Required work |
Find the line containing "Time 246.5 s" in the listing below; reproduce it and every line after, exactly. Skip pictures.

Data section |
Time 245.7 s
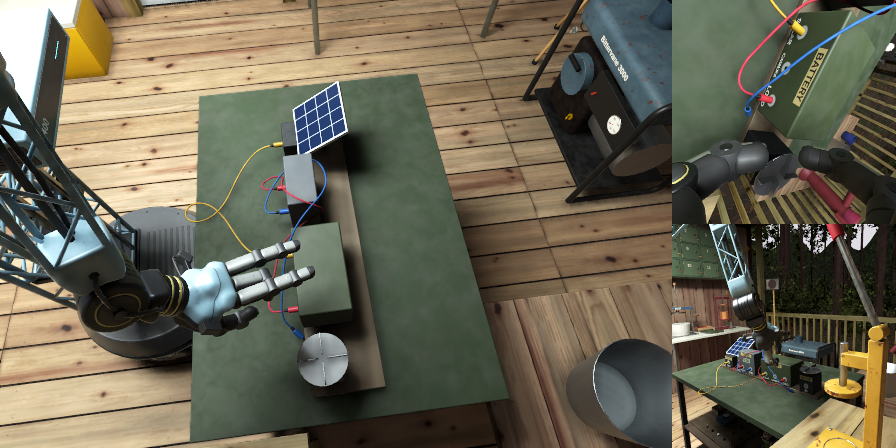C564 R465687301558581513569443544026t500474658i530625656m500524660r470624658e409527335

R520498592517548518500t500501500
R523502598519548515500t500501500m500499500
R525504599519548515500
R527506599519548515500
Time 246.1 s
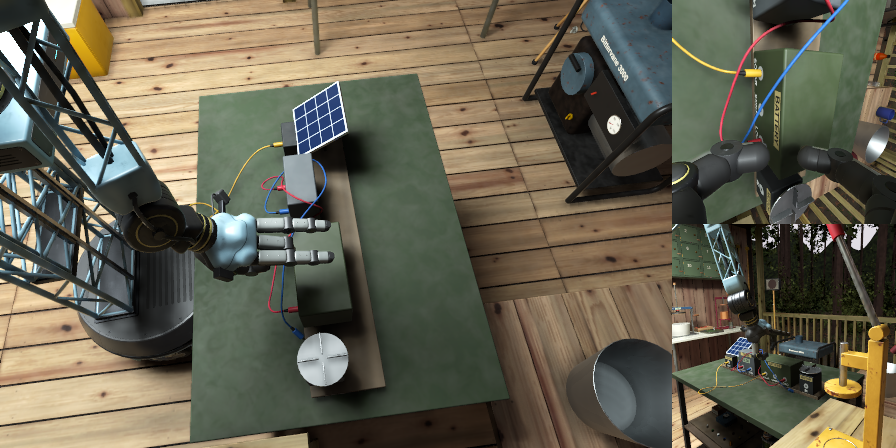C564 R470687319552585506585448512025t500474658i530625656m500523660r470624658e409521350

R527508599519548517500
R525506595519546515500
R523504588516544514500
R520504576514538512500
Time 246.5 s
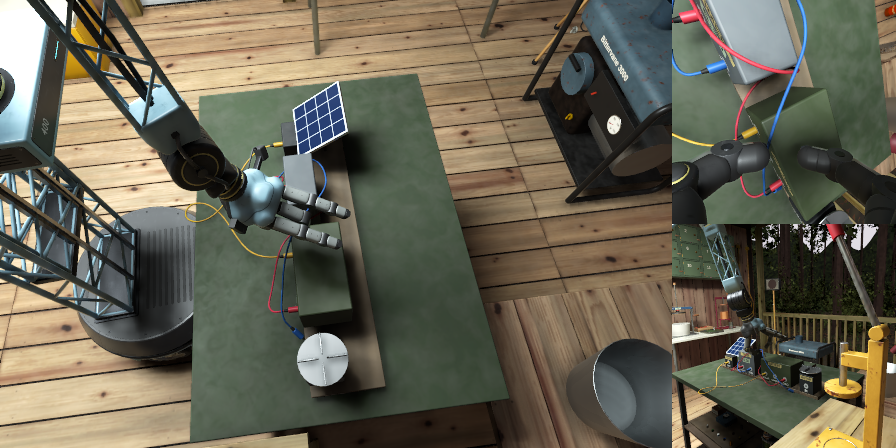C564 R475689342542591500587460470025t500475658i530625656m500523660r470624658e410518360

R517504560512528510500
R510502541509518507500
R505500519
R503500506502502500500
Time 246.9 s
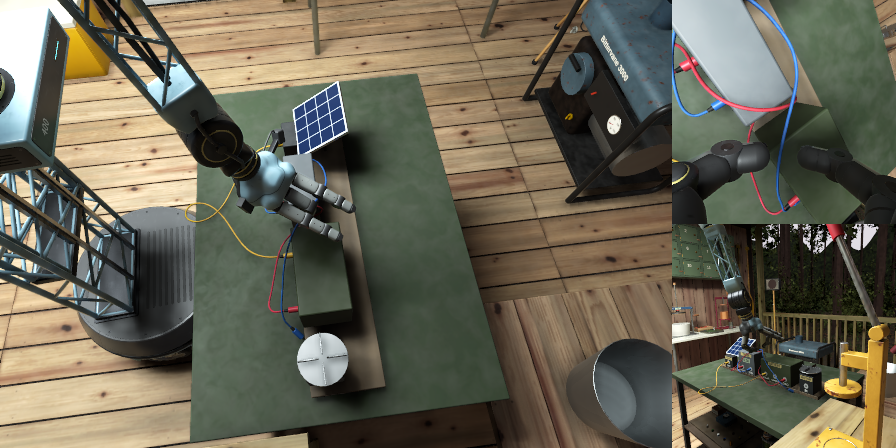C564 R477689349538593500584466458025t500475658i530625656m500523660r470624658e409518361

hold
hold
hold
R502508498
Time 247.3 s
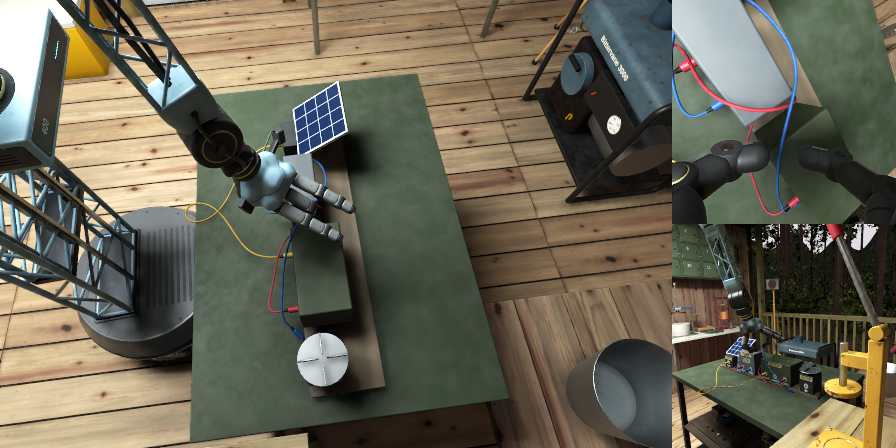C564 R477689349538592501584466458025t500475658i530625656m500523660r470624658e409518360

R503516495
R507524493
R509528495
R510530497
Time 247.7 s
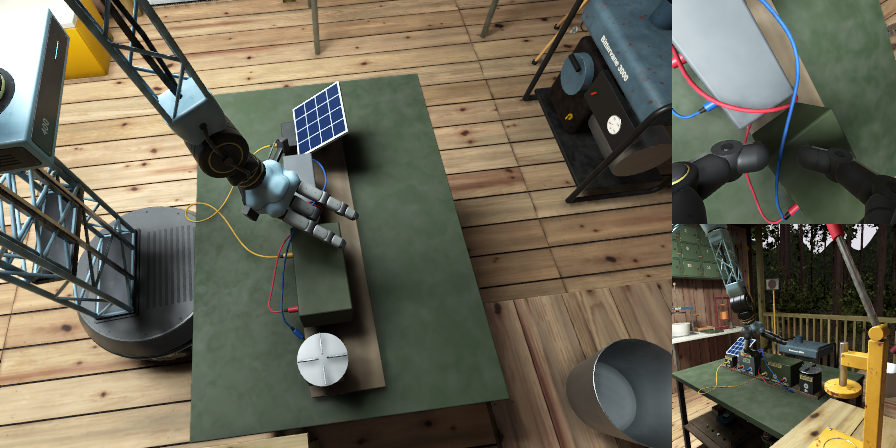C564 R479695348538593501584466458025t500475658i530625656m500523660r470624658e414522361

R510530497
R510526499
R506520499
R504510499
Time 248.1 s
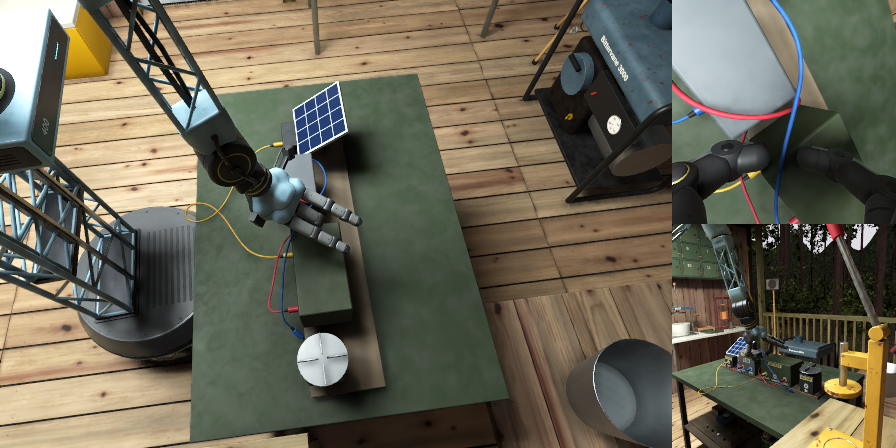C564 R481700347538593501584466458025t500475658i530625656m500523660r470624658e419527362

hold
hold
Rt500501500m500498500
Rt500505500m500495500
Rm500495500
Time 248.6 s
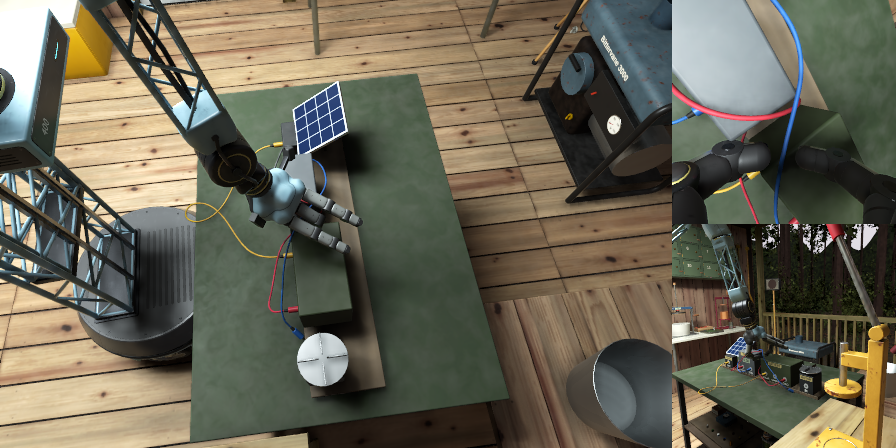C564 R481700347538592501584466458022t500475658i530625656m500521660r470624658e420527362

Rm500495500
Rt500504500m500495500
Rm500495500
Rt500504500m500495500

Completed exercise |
Time 246.5 s
C564 R475689342542591500587460470025t500475658i530625656m500523660r470624658e410518360

R517504560512528510500
R510502541509518507500
R505500519
R503500506502502500500
Time 246.9 s
C564 R477689349538593500584466458025t500475658i530625656m500523660r470624658e409518361

hold
hold
hold
R502508498
Time 247.3 s
C564 R477689349538592501584466458025t500475658i530625656m500523660r470624658e409518360

R503516495
R507524493
R509528495
R510530497
Time 247.7 s
C564 R479695348538593501584466458025t500475658i530625656m500523660r470624658e414522361

R510530497
R510526499
R506520499
R504510499
Time 248.1 s
C564 R481700347538593501584466458025t500475658i530625656m500523660r470624658e419527362

hold
hold
Rt500501500m500498500
Rt500505500m500495500
Rm500495500
Time 248.6 s
C564 R481700347538592501584466458022t500475658i530625656m500521660r470624658e420527362

Rm500495500
Rt500504500m500495500
Rm500495500
Rt500504500m500495500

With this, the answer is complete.